As NFTs reach deeper into the mainstream, including their recent cameos in Super Bowl ads (registration required), they garner more and more hype. But outside the metaverse and Web3 echo chambers, critics are still questioning the utility of NFTs for an average person. Dominating headlines and increasingly over-the-top sales figures for what amounts to pixelated avatars can only get the technology so far before the hype fizzles out. And as soon as the NFT bubble bursts, only serious projects will be left standing.
To weather the storm, legitimate NFT projects need a serious shift in the way they approach average users, particularly in industries like gaming and entertainment.
Talking about NFTs in gaming feels like walking on eggshells — every step can set off an avalanche of backlash from mainstream gamers. Developers risk getting caught up in the hype and novelty of integrating NFTs without considering their utility within a game’s universe. Selling NFT collectibles in a game where they are ultimately devoid of meaning will inevitably draw backlash from audiences viewing these collectibles as greed-fueled cash grabs.

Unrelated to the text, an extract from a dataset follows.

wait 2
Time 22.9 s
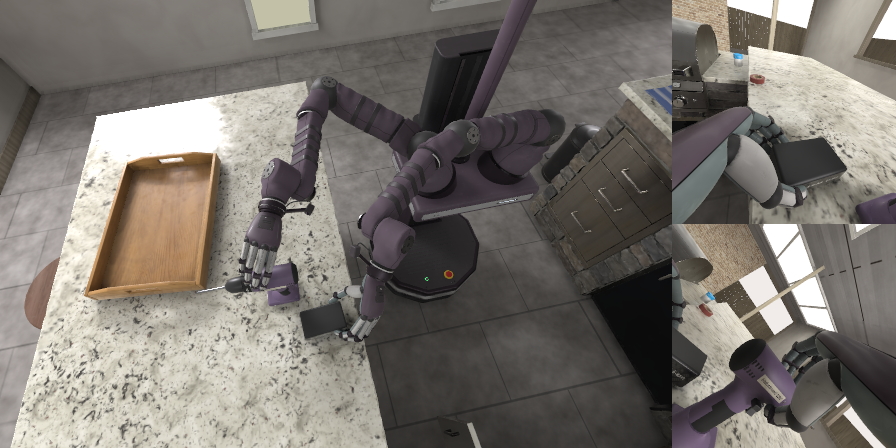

So developers and companies making native NFT or play-to-earn projects end up getting caught somewhere in the middle, choosing to either tread lightly in a wider gaming market or stick to their niche audience.
For NFTs to penetrate the mainstream gaming arena, developers must pivot and build NFTs that have utility and meaning in the larger ecosystem of the game. From an RPG character growing stronger with every adventure, to a weapon gaining new features with use, non-static NFT assets grant players renewable novelty and value. Importantly, this value is clear and tangible within the game itself and is obvious even for a person with no grasp of what NFTs actually are.
Although one could argue that there is more to a Bored Ape than a fancy Twitter avatar with a cool hexagonal outline, this sermon will likely be lost to the average gamer. An element that makes for an organic and moving gameplay component is completely different, though, as it helps to create the user’s entire experience. A larger shift to NFTs with renewable created value can draw in wider audiences skeptical of play-to-earn games, retaining them once the initial novelty of a static NFT dries up.
NFTs already have practical uses in gaming, with projects like Axie Infinity and CryptoKitties at the forefront of this market, but this approach may in fact be absolutely applicable beyond games. These NFTs have infinite potential as a keystone for wider adoption due to the sheer real-world value and practicality they bring to the table. There is more to NFTs than on-chain bragging rights.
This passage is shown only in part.